The company said Nordella's work is "inconsistent with extensive scientific data and the review of that data by multiple agencies." And it provided a list of the work done on the facility since the blowout, adding that it has "worked diligently to create multiple layers of safety at Aliso Canyon" and performed the "most comprehensive safety review in the country."

Still, residents remain convinced that the facility is a problem and there have been multiple demonstrations over the last year and a half to advocate for shutting down the facility.

Mitchell Englander, a Los Angeles City Council member who represents the area, told BuzzFeed News that he wants the Aliso Canyon facility "shut down now." Englander criticized the decision to begin reinjecting gas into the facility, arguing that "we don't rely on it as much as the utilities say we do."

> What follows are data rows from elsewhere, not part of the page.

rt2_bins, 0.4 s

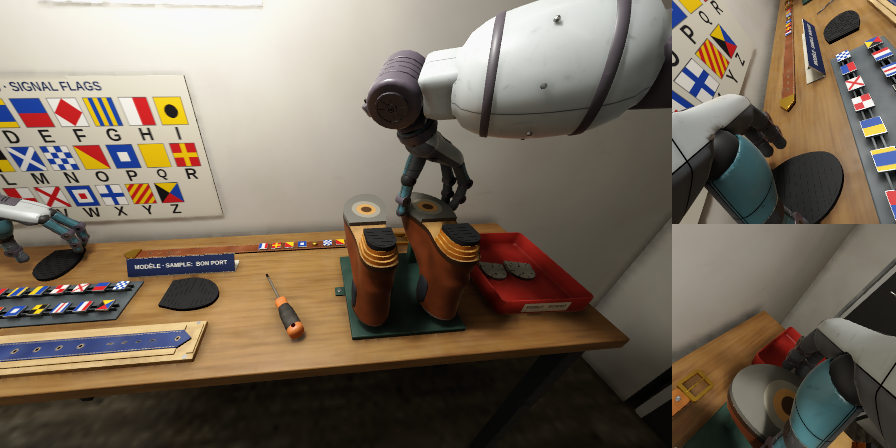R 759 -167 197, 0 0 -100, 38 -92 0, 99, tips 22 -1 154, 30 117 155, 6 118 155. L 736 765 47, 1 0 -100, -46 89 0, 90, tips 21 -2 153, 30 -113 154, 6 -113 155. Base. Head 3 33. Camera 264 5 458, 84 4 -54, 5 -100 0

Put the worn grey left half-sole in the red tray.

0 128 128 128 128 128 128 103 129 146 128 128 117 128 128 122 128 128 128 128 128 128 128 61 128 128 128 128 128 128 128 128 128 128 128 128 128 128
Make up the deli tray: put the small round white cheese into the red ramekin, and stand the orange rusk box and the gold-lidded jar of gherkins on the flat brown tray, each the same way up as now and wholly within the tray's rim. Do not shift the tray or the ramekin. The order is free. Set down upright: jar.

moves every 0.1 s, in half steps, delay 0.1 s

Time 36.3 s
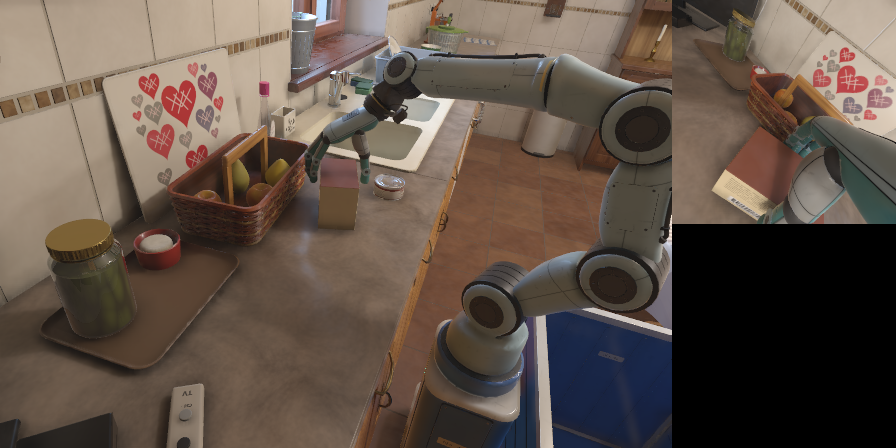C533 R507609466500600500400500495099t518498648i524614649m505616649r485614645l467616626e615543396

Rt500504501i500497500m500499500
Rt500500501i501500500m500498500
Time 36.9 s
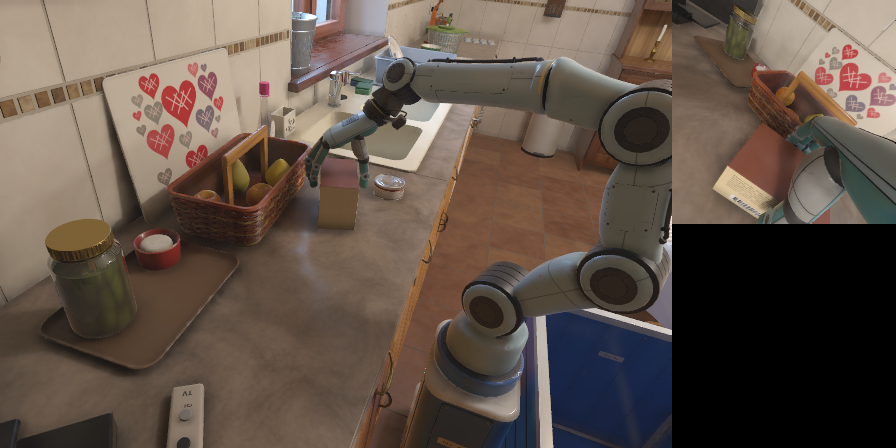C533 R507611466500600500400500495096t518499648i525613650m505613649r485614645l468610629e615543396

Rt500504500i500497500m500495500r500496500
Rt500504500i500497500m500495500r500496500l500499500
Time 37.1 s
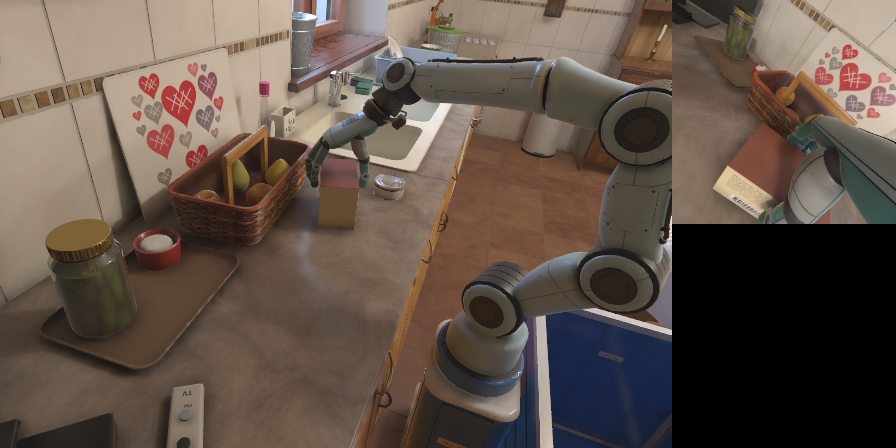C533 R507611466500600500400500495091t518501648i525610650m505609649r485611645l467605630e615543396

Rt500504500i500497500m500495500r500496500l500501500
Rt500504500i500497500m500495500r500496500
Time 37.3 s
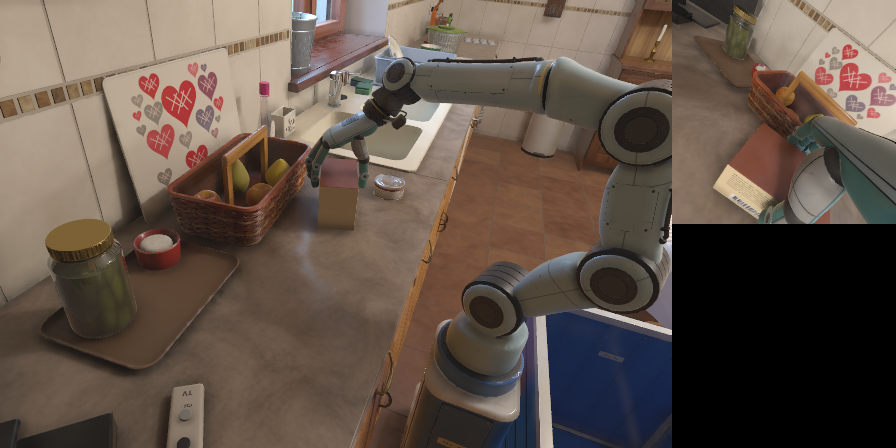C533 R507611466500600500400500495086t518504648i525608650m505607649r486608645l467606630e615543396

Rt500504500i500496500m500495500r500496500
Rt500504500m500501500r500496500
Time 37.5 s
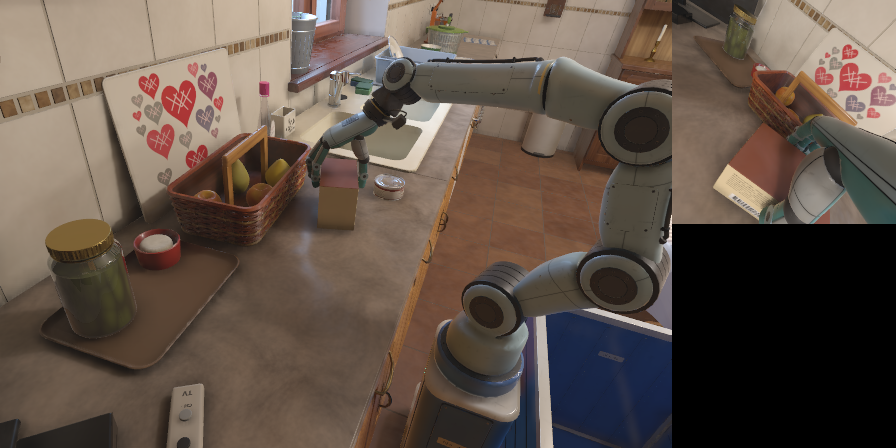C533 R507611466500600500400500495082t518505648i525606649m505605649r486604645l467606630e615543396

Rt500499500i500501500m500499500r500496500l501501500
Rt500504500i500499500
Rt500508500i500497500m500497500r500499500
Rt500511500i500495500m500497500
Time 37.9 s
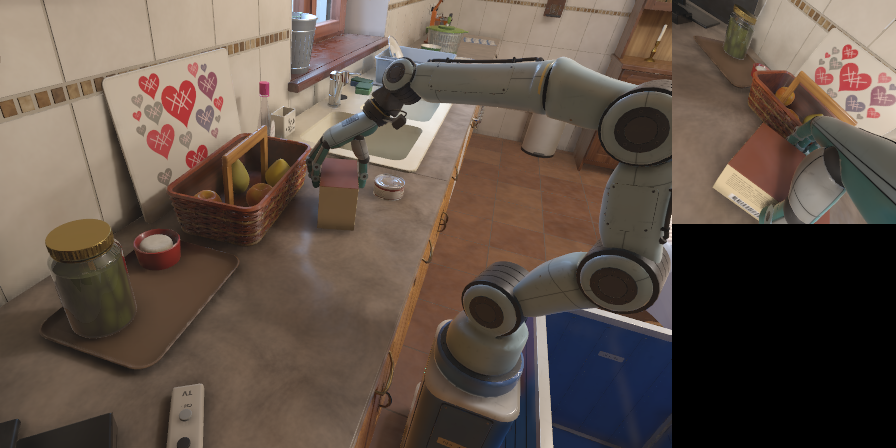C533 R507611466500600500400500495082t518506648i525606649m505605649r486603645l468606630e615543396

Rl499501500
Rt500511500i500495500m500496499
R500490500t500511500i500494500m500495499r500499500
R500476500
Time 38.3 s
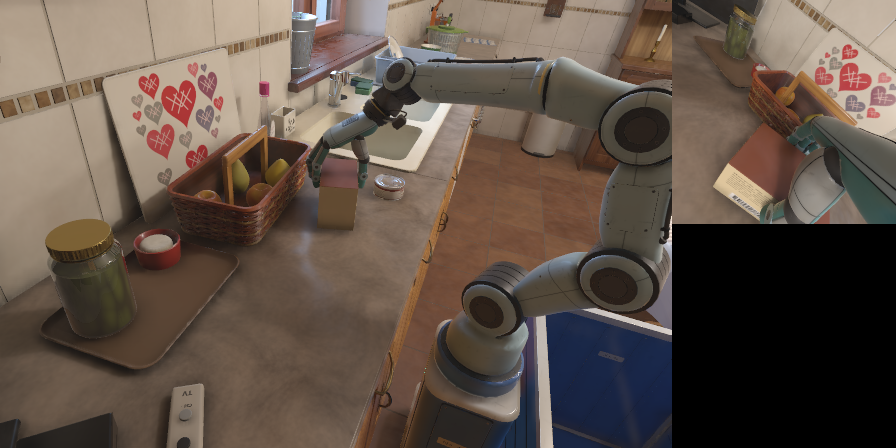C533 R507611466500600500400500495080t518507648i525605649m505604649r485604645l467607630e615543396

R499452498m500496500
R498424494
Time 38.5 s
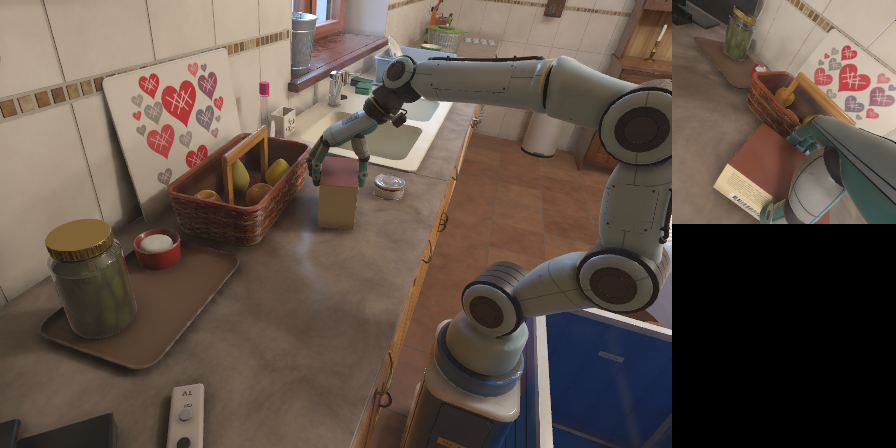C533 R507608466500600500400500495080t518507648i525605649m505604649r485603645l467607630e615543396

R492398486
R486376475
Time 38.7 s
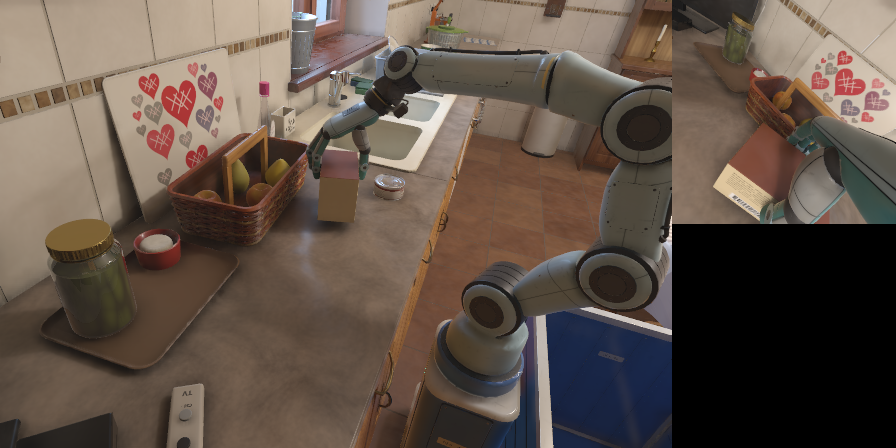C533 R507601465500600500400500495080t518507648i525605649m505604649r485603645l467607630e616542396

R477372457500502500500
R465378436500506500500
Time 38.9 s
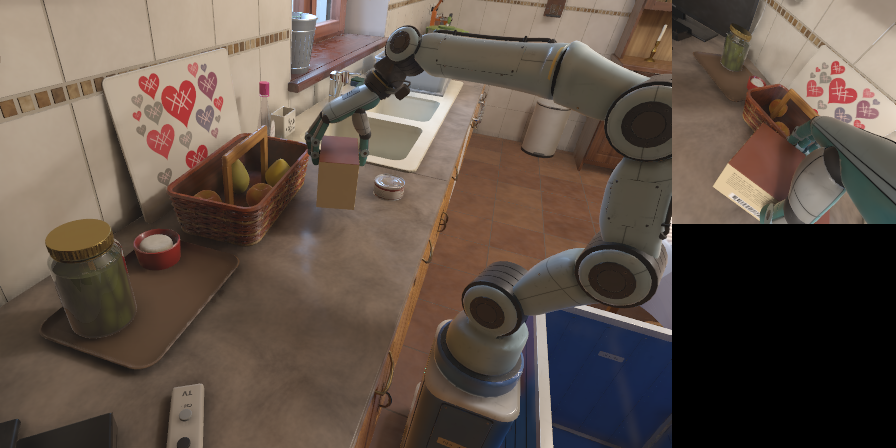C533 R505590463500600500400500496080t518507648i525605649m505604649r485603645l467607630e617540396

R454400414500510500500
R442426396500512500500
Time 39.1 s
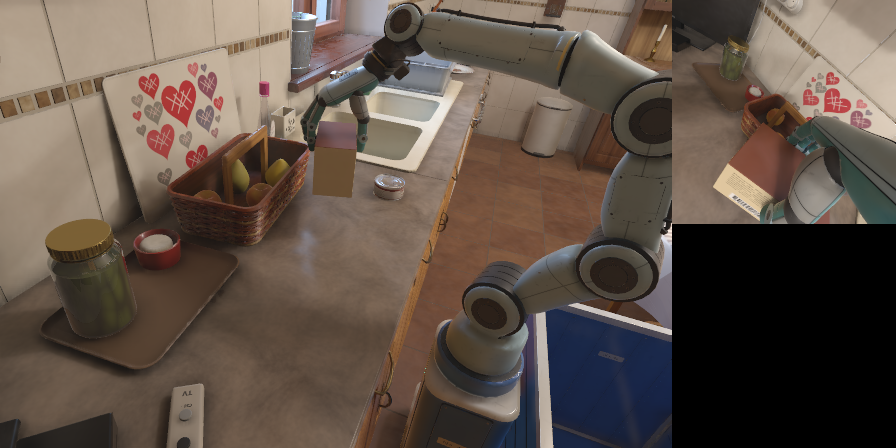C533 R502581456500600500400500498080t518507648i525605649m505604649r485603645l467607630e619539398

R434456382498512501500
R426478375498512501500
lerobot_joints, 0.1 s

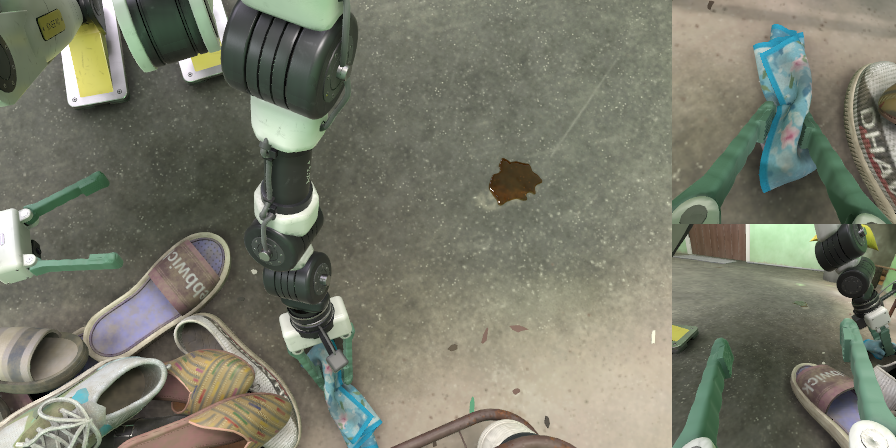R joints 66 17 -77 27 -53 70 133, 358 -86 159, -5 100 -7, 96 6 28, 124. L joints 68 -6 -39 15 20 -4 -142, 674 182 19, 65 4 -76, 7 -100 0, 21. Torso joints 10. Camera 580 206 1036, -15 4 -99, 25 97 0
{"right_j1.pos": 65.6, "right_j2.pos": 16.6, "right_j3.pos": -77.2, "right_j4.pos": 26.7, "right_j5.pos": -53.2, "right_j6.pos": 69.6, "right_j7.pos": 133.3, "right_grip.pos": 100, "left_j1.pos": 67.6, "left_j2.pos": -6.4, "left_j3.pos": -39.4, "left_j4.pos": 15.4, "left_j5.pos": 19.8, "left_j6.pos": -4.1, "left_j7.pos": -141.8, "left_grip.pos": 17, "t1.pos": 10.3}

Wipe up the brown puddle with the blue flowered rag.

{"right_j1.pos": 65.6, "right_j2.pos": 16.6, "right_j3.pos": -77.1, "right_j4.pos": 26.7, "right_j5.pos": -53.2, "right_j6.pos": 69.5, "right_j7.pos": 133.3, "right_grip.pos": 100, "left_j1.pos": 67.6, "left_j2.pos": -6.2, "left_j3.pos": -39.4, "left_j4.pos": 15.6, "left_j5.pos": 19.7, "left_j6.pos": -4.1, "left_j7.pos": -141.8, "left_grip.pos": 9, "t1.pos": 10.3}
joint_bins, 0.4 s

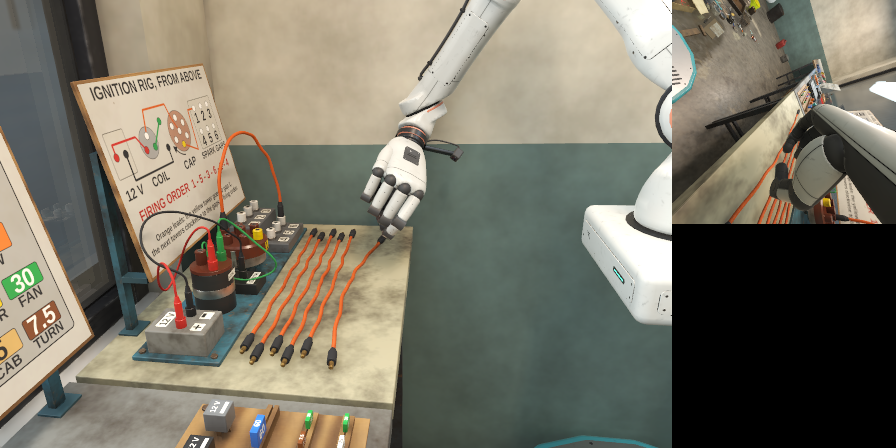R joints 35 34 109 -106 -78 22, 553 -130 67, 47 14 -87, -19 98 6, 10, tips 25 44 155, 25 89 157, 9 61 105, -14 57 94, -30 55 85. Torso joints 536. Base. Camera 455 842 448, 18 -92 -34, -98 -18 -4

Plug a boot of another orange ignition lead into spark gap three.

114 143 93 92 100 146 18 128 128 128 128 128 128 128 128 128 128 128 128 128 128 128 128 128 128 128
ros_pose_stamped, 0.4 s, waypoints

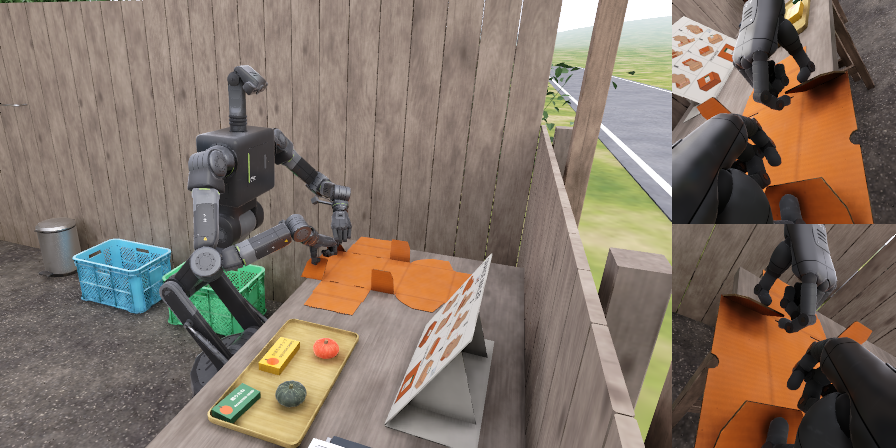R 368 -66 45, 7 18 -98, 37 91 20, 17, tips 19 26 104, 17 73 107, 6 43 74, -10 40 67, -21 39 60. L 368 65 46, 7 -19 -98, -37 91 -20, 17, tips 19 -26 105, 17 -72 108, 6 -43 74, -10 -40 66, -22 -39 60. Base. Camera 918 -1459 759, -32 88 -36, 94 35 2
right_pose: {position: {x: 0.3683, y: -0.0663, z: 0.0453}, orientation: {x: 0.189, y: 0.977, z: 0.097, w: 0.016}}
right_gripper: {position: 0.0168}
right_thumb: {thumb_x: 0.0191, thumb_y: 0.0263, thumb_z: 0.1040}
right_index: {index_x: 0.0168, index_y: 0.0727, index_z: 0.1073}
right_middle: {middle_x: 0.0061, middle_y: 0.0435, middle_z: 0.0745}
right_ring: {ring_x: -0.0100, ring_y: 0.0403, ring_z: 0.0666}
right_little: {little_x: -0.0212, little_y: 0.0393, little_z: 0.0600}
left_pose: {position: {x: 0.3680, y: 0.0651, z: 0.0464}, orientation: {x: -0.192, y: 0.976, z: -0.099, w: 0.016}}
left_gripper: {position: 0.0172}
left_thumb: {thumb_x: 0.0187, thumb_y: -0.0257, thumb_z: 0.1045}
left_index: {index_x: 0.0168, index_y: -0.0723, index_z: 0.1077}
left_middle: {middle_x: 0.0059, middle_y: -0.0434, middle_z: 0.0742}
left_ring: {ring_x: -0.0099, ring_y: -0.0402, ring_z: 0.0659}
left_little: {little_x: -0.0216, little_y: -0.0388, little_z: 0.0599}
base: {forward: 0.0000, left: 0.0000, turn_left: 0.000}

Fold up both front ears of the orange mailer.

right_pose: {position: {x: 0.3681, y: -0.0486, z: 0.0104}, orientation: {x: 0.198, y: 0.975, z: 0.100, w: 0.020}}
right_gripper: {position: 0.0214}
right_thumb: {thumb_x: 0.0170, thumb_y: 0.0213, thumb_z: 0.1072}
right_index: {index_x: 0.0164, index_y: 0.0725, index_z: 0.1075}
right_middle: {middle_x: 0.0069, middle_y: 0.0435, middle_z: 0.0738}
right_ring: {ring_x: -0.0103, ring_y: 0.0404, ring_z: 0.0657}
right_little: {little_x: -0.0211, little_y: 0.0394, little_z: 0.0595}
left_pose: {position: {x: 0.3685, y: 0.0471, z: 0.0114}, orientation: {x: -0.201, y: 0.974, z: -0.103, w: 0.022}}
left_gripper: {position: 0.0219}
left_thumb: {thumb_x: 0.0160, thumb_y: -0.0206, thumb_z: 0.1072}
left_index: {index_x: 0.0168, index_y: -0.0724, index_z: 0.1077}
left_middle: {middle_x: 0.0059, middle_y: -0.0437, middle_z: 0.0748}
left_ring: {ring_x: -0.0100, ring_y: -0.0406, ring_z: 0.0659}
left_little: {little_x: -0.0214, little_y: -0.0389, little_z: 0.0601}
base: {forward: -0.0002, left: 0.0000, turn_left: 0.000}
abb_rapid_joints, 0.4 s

"To this day we still don’t even know the root cause of this blowout," Englander added. "That they could begin again, that’s insanity."

Last month, California state Sen. Henry Stern similarly pointed to the lack of information on the health effects and called for a "moratorium on new gas injections and withdrawals until we have answered critical questions about ongoing health and safety risks."

"What was the root cause of the gas leak?" Stern wrote in a letter addressed to California Gov. Jerry Brown. "Two years later, we still do not know. The proximity of this field to residents, major fault lines, and fire risks, make it inherently risky to operate within a reasonable margin of safety."

Oliver went even further, describing the Aliso Canyon area's geology as porous and incapable of safely storing natural gas, putting people in the area continually at risk.

"Make no mistake," Oliver said, "there’s a lot of poison that comes out of that facility and none of us know."